ReliX : le Maroc lance son propre standard technologique pour la maintenance industrielle en Afrique

ReliX : le Maroc lance son propre standard technologique pour la maintenance industrielle en Afrique

L’industrie marocaine entend désormais développer ses propres normes technologiques, plutôt que d’adopter celles conçues à l’étranger. Ce message a été porté jeudi à Casablanca lors du lancement de ReliX, un référentiel national dédié à la maintenance industrielle.

Présenté comme une initiative inédite en Afrique, ReliX vise à harmoniser et moderniser les pratiques de maintenance dans les secteurs manufacturier, énergétique et logistique. Le projet est porté par un consortium d’acteurs industriels marocains, en partenariat avec des institutions techniques et académiques.

Selon les responsables du projet, ce référentiel répond à un besoin croissant de standardisation dans un contexte où la maintenance représente jusqu’à 30 % des coûts d’exploitation des usines. L’objectif est de réduire les pannes, d’optimiser la durée de vie des équipements et d’améliorer la compétitivité des entreprises.

Un cadre technique adapté aux réalités locales

ReliX s’appuie sur les normes internationales de maintenance, mais les adapte aux spécificités du tissu industriel marocain et africain.
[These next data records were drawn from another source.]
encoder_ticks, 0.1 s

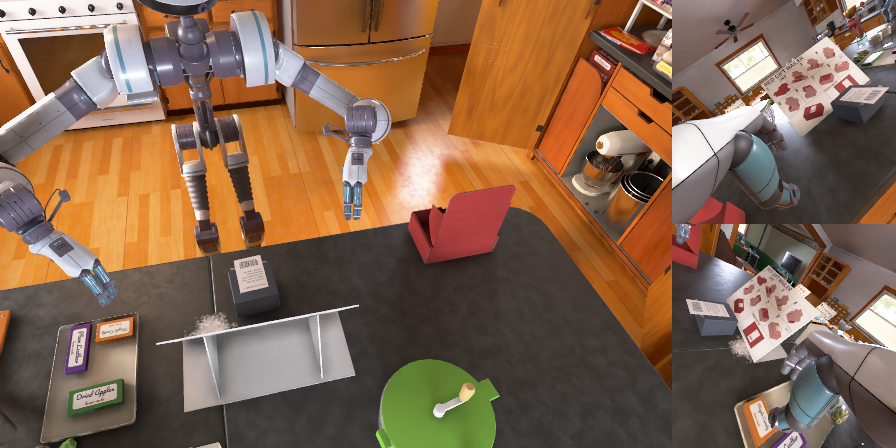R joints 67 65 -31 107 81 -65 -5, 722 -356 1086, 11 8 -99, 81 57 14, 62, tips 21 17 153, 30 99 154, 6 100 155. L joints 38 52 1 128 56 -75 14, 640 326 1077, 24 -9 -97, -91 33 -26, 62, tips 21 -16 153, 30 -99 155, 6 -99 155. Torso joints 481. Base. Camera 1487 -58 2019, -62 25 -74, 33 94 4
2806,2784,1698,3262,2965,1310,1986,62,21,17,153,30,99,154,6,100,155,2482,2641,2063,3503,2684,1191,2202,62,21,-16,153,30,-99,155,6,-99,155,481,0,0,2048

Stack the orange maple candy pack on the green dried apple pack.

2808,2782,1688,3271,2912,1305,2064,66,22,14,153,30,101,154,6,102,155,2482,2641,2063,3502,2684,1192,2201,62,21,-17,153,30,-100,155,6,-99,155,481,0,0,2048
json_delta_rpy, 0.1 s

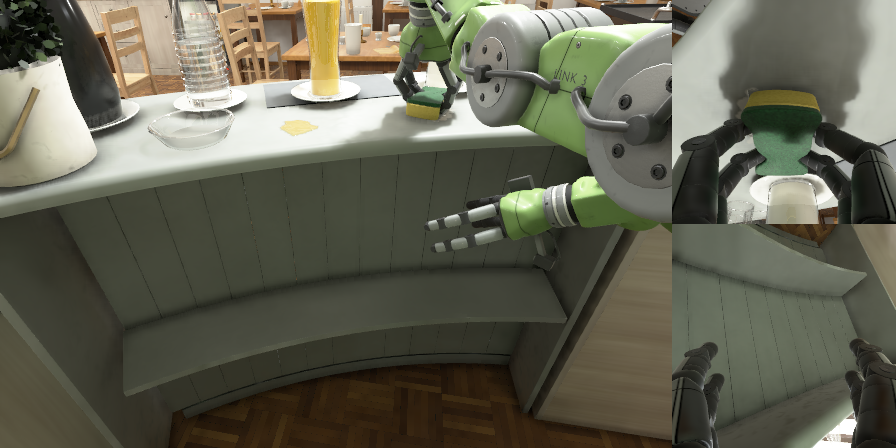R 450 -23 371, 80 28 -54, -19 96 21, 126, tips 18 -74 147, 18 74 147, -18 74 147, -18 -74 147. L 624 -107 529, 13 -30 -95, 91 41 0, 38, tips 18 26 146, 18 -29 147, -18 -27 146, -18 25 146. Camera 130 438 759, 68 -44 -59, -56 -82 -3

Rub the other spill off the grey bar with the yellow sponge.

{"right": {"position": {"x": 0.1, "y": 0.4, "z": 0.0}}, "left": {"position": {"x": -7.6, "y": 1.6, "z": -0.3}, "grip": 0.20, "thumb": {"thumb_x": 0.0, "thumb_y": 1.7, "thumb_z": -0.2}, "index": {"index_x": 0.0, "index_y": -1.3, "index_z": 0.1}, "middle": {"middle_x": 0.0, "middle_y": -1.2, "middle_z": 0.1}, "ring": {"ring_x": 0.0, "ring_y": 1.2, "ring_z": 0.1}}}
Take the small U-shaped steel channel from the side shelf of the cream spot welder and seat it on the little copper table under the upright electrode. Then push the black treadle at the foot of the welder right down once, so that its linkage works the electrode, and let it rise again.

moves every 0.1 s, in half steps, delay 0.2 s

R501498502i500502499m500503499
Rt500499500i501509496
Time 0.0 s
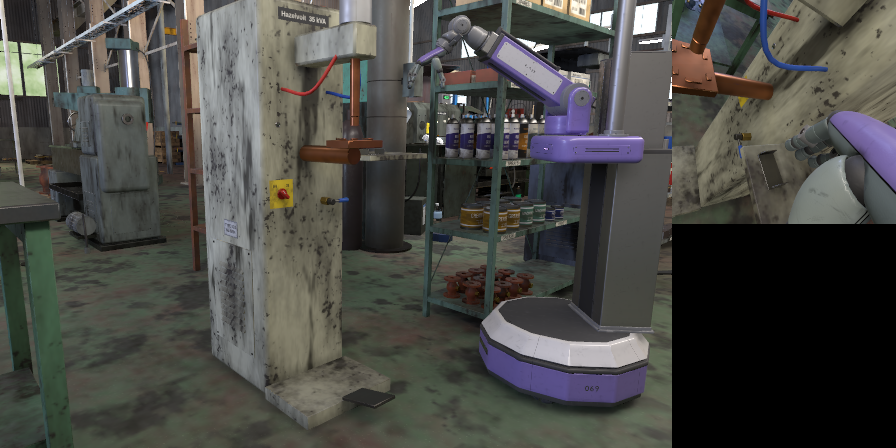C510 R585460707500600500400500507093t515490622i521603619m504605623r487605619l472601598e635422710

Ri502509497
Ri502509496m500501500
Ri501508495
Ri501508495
Le référentiel intègre des critères liés aux conditions climatiques, aux chaînes d’approvisionnement régionales et aux compétences disponibles sur le continent.

Le document technique, qui compte plus de 200 pages, définit des protocoles pour la maintenance préventive, corrective et prédictive. Il inclut également des indicateurs de performance, des méthodes d’audit et des recommandations pour la formation du personnel.

Les concepteurs de ReliX insistent sur son caractère évolutif. Le référentiel sera mis à jour régulièrement en fonction des retours d’expérience des utilisateurs et des innovations technologiques.

Un levier pour la souveraineté technologique

Cette initiative s’inscrit dans une stratégie plus large de souveraineté technologique portée par le Maroc. Plusieurs secteurs, comme l’automobile, l’aéronautique ou l’agroalimentaire, pourraient bénéficier de cette standardisation.

Les représentants du ministère de l’Industrie, présents lors du lancement, ont souligné que ReliX constituait une première étape vers la création d’un pôle africain de référence en maintenance industrielle. Ils ont également évoqué la possibilité d’étendre le référentiel à d’autres pays du continent.

Des discussions exploratoires sont en cours avec des organisations professionnelles en Afrique de l’Ouest et en Afrique centrale. Un programme de formation certifiante, basé sur ReliX, devrait être déployé dans les écoles d’ingénieurs marocaines dès la rentrée prochaine.

Des réactions mitigées dans le secteur

Plusieurs industriels présents ont salué l’initiative, y voyant un outil pour harmoniser les pratiques et réduire les écarts de qualité entre les entreprises. D’autres ont toutefois émis des réserves sur le coût de mise en conformité pour les PME.

Pour répondre à ces préoccupations, les promoteurs de ReliX prévoient un accompagnement technique et financier pour les petites et moyennes entreprises. Un fonds de soutien, doté de 50 millions de dirhams, a été annoncé pour faciliter l’adoption du référentiel.

Les experts du secteur estiment que la généralisation de ReliX pourrait prendre entre trois et cinq ans, selon le rythme d’adhésion des entreprises et la capacité à former les techniciens.

À ce jour, une vingtaine d’entreprises pilotes, représentant des secteurs variés, se sont engagées à tester le référentiel dans leurs usines. Les premiers retours d’expérience sont attendus dans un délai de six mois, avant un déploiement national prévu pour 2026.